Protein C concentrations in severe sepsis: an early directional change in plasma levels predicts outcome
1 Department of Medicine, Section of Pulmonary and Critical Care Medicine, Washington Hospital Center, Washington, DC, USA
2 Department of Medicine, Division of Allergy, Pulmonary and Critical Care Medicine, Vanderbilt University, Nashville, Tennessee, USA
3 Department of Intensive Care and Emergency Medicine, Cochin-Port Royal University Hospital, Paris 5 René Descartes University, Paris, France
4 Critical Care Research, St Paul's Hospital and University of British Columbia McDonald Research Laboratories, Vancouver, Canada
5 Lilly Research Laboratories, Eli Lilly and Co., Indianapolis, Indiana, USA
Critical Care 2006, 10:R92 doi:10.1186/cc4946
See related commentary by Timsit: http://ccforum.com/content/10/4/157Published: 15 June 2006
Protein C, because of its central role in hemostasis, plays an integral role in the host response to infection. Protein C depletion, resulting from increased consumption, degradation, and/or decreased synthesis, is characteristic of sepsis and has been shown to predict morbidity and mortality. The objective of this study was to determine whether early directional changes in protein C levels correlate with outcome.

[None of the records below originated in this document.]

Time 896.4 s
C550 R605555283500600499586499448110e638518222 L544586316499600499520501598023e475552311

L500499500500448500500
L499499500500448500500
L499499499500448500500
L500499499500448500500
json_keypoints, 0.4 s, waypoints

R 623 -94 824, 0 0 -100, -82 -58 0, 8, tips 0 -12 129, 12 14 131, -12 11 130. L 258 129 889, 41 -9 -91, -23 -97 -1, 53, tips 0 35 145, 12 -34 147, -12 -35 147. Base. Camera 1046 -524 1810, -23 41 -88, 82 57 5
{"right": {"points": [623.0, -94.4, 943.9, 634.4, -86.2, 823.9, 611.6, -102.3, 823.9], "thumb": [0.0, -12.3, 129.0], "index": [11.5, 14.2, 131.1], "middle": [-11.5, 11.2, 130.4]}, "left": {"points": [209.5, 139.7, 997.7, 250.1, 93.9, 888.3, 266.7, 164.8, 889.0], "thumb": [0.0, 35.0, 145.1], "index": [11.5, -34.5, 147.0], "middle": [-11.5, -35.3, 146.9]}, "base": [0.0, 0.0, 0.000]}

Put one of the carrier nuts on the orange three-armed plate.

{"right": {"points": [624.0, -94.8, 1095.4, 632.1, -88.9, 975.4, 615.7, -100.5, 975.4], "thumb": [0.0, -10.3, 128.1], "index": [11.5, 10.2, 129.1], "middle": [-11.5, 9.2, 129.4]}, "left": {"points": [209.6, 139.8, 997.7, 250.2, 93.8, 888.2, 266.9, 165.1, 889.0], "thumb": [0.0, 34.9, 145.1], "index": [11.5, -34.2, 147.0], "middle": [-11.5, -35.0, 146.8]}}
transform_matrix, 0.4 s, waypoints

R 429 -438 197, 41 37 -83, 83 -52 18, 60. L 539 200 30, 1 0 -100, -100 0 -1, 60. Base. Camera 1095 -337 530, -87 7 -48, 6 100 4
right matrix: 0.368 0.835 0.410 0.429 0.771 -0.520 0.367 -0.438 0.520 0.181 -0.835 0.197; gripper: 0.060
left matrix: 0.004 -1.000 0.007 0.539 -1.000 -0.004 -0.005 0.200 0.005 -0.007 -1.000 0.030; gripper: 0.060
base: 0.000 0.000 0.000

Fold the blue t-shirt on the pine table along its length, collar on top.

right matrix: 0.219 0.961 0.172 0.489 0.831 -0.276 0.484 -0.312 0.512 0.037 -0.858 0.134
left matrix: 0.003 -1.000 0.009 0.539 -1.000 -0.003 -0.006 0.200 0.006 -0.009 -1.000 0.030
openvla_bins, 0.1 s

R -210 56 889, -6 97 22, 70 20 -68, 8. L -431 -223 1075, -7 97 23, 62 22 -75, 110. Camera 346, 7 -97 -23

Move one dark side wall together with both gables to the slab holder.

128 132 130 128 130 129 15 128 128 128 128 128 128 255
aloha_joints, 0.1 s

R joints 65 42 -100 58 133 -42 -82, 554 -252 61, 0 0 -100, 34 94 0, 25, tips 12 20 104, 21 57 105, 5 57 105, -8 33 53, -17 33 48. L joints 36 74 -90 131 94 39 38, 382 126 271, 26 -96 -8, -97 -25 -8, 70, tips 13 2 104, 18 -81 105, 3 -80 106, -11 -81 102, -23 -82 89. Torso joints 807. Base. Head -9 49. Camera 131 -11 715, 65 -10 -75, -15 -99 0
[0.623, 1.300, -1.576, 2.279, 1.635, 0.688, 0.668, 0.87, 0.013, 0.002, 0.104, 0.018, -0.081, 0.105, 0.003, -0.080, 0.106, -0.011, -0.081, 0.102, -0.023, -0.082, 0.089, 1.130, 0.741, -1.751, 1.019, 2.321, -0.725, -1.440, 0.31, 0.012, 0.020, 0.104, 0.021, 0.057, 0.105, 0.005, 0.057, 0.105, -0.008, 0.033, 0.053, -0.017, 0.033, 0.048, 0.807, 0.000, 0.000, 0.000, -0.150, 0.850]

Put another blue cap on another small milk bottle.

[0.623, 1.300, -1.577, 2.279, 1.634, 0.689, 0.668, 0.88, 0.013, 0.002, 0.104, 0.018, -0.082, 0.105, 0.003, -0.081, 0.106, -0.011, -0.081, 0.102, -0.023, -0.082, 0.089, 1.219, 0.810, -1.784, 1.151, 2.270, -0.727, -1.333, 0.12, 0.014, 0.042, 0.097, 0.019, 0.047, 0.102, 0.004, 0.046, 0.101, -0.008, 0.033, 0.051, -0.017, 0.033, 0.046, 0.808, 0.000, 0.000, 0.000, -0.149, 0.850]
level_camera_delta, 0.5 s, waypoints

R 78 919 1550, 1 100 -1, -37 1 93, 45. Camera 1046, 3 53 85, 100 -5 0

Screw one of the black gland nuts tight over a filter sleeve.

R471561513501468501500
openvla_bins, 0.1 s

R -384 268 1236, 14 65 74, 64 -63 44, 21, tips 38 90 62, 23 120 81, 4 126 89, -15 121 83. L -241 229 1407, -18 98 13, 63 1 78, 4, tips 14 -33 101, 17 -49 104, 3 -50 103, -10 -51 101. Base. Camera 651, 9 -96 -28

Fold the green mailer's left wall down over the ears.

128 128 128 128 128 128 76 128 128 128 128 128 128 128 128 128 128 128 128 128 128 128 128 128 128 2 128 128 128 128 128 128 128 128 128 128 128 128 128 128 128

Patients in the Recombinant Human Activated Protein C Worldwide Evaluation in Severe Sepsis (PROWESS) clinical trial were assessed and categorized by baseline protein C (n = 1574). Deficiency was categorized as: severe deficiency, protein C levels ≤ 40% of normal protein C activity (n = 615, 39% of patients); deficient, protein C levels 41–80% of normal protein C activity (n = 764, 48.5% of patients); and normal, >80% of normal protein C activity (n = 195, 12.4% of patients). Logistic regression analysis of 28-day mortality for placebo patients was used to investigate whether baseline and day 1 protein C levels were independent risk factors for mortality. The impact of treatment with drotrecogin alfa (activated) (DrotAA) was also assessed.
Protein C levels at baseline and day 1 were independent risk factors in placebo patients. If baseline protein C levels of severely deficient placebo patients remained ≤ 40% at day 1 their odds of death increased (odds ratio = 2.75, P < 0.0001), while if levels improved to >40% by day 1 their risk of death decreased (odds ratio = 0.43, P = 0.03). If baseline protein C levels of placebo patients were >40% but decreased by ≥ 10% on day 1, their risk of death increased (odds ratio = 1.87, P = 0.02). DrotAA treatment improved protein C levels by day 1 compared with placebo (P = 0.008) and reduced the risk of death in severely deficient (≤ 40%) patients at baseline. Treatment also decreased the number of severely protein C deficient (= 40%) patients and decreased the number of deficient (41–80%) patients and normal (>80%) patients who had a ≥ 10% decrease in protein C levels by day 1.
Baseline protein C levels were an independent predictor of sepsis outcome. Day 1 changes in protein C, regardless of baseline levels, were also predictive of outcome. The association of DrotAA treatment, increased protein C levels, and improved survival may partially explain the mechanism of action.